Getting Your Church Unstuck From Growth Hindrances
Pastor Dan Brown offers practical suggestions for taking your church to the next level of significance.
Most of us have been stuck somewhere, somehow—in the desert sand off the main road; up a tree we climbed in our pre-adolescence; or, on a tricky algebra problem. But somehow, someway we got unstuck. When our tires spun uselessly in the sand, we tried different approaches; when the algebra equation withstood one thought, we assaulted it with another.
Getting stuck forces us to adapt our approach to life. In fact, one theory of learning says the brain is wired to solve predicaments, and true learning only happens when the mind tries to figure something out. God designed us to keep at it—knocking, seeking and asking—but to do so in close counsel with Him.
One of the shame-inducing truisms floating around the Body of Christ goes something like, “All healthy organisms grow.” Pastors of smaller or plateaued churches feel the implied jab: lack of growth is symptomatic of underlying sickness. That’s not very helpful in the real church-world. To begin with, there are limits to the size any organism can reach (Trophy trout are rare-especially in small streams), and if you keep growing after the legal age, it’s called getting fat.
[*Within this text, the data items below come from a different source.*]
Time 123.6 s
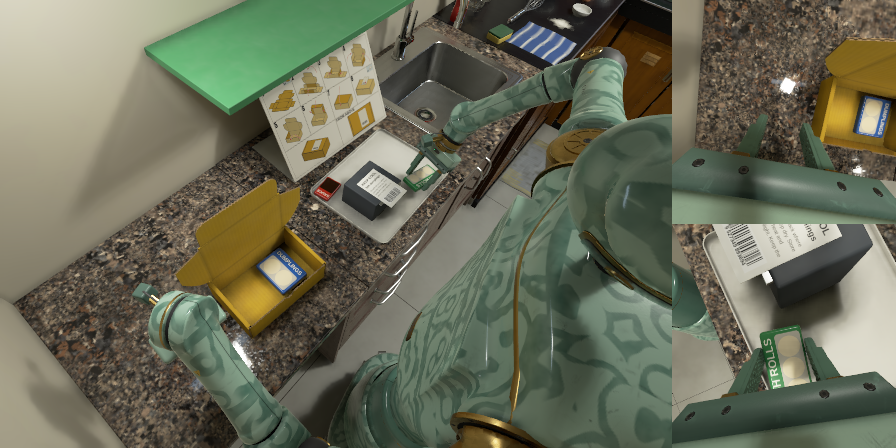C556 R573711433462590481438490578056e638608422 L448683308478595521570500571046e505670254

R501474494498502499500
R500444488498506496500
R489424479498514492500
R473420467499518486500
We may find more solutions to what hinders our churches from growing larger if we think in terms of getting unstuck, rather than just getting bigger. Mega-congregations are the exception, not the rule, but they—like the oversized athletes who play in the NBA—get far more coverage than the many-times-more-numerous weekend warriors in leagues sponsored by local leagues.
Significance
Besides, the point is not, I hope, just to grow bigger congregations. Our true aim ought to be to grow more spiritually significant people. Rather than trying the latest sure-fire program emphases just to attract more people, we can actually focus our church growth strategies on the very things that make for bigger people. If we remember that the goal has never been to put on church per se, but to develop people with the tool called church, we can still find several ways to get our people unleashed and our churches unstuck.
The statistics are clear: 80% of all churches in the U.S. average fewer than 200 attendees each weekend. Without major change in leadership style, congregational dynamics, ministry vision, or some other significant aspect of church life, churches that have existed for more than 5 years will most likely stay the size they are now, with only moderate growth over time. Studies on church growth have sought to identify possible elements that accompany increases in the size of congregations. Some pastors mistakenly criticize church growth statistics, claiming that numbers do not tell the whole story: one’s passion for Jesus, one’s radical obedience to the prompting of the Holy Spirit, one’s diligent study of the scriptures, etc. cannot easily be translated into numbers for analysis. That is true, but if we presume that every pastor is equally diligent and committed, then other differences can tell us something interesting about what elements may promote or retard church! growth.